Originally published by 2 Minute Medicine® (view original article). Reused on AccessMedicine with permission.

1. The 3-year incidence of breast cancer in the study group was 8.9% compared to 9.2% in the control group

2. At 3 years follow-up, the distant recurrence in the study group was 4.5% compared to 5.8% in the control group

Evidence Rating Level: 1 (Excellent)

Study Rundown:

The preservation of fertility and the desire to pursue pregnancy is a concern for patients diagnosed with breast cancer, which is the most common cancer found in women 40 years old or younger. This study investigated the effect of a temporary interruption of endocrine therapy treatment of endocrine-responsive breast cancer in young women who desired pregnancy. The primary outcome of this study was the number of breast cancer events in the 3 years following an interruption, which included recurrence of invasive disease at an ipsilateral, contralateral, or locoregional site, or distant recurrence of disease. Secondary outcomes of this study included pregnancy and birth outcomes. The incidence of breast cancer in the study group at 3 years was 8.9% compared to 9.2% in the control group. The 3-year distant recurrence in the study group was 4.5% as compared to 5.8% in the control group. Of the 497 patients who reported pregnancy-specific data, 74% achieved pregnancy during the trial. Limitations of this study include that the follow-up period was relatively short at a median of 3.4 years. The safety of pausing endocrine therapy in patients with endocrine-responsive breast cancer for the pursuit of pregnancy will be better elucidated after a longer follow-up period, as indicated by the study protocol. Additionally, the findings in this study should be cautiously applied to women with more advanced disease or larger tumours, as the results could be biased by a “health mother effect” whereby the recruitment of patients into the study was more likely to include women who were healthier and more likely to become pregnant. Further, the analysis protocols, using bootstrap-matching methods, may not have completely controlled for imbalances between the groups. Overall, the results from this study suggest that breast cancer outcomes are no worse in cohorts with endocrine-responsive breast cancer who paused their endocrine therapy to pursue pregnancy.

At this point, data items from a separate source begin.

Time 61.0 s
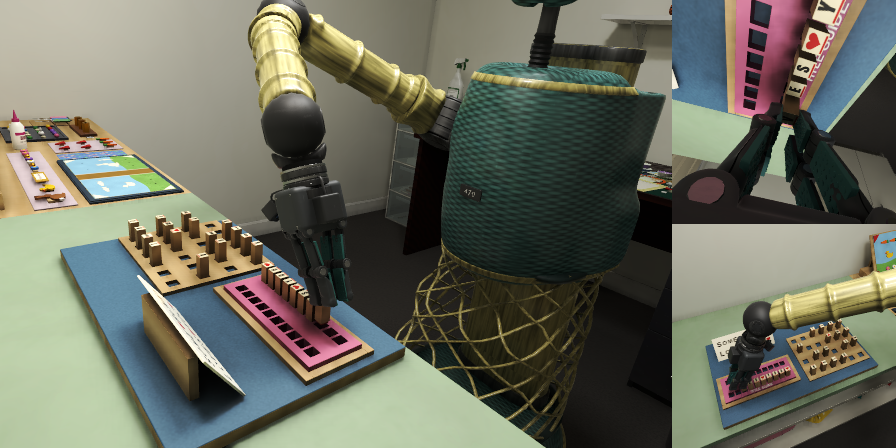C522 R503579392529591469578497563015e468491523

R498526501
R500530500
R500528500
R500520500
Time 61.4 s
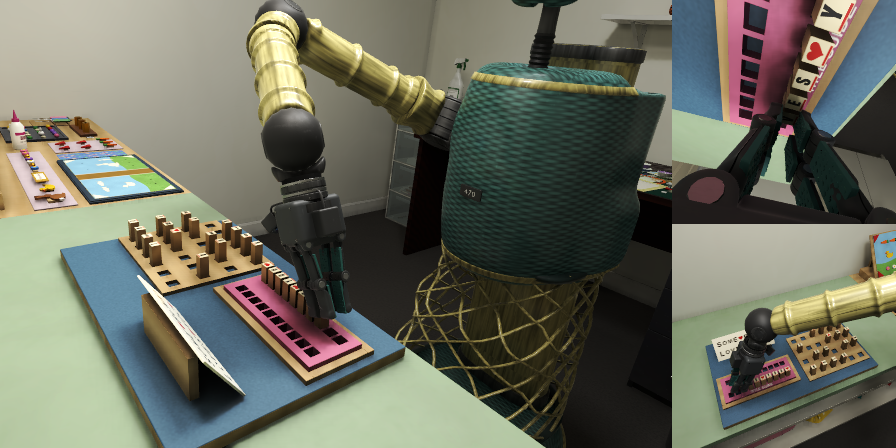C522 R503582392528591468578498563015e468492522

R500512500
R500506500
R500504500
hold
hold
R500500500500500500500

In-Depth [prospective cohort]:

This prospective, single-group trial was conducted using international data from multiple centres. This study analyzed data from 516 female patients aged 42 or younger who desired pregnancy and who had been treated with adjuvant endocrine therapy for stage I, II, or III hormone receptor-positive breast cancer. A control group of 1,499 patients was established. Of the study subjects, 516 were included in the primary efficacy analysis population, while 497 were included in the secondary end-point population (those who reported data regarding pregnancy). Breast cancer incidence at 3 years was 8.9% (95% confidence interval (CI), 6.3-11.6), whereas the incidence in the control group was 9.2% (95% CI, 7.6-10.8); the absolute difference is -0.2 percentage points (95% CI, -3.1-2.8). The adjusted hazard ratio (HR) in the study group compared to control was 0.81 (95% CI, 0.57-1.15). The 3-year incidence of distant recurrence was 4.5% in the study group (95% CI, 2.7-6.4), whereas the outcome in the control group for the same metric was 5.8% (95% CI, 4.5-7.2). The absolute difference was -1.4 percentage points (95% CI, -3.5-1.0; HR, 0.70; 95% CI, 0.44-1.12). 74% of 497 study group patients who provided pregnancy data became pregnant during the trial, 43.3% of whom used assisted reproductive technology. The HR was 0.53 for a breast cancer event associated with pregnancy. The only factor that was significantly associated with a successful pregnancy was younger age: 85.7% of patients under 35 achieved pregnancy, whereas 76.0% between 35 and 39 did, and 52.7% of those between 40 and 42 became pregnant.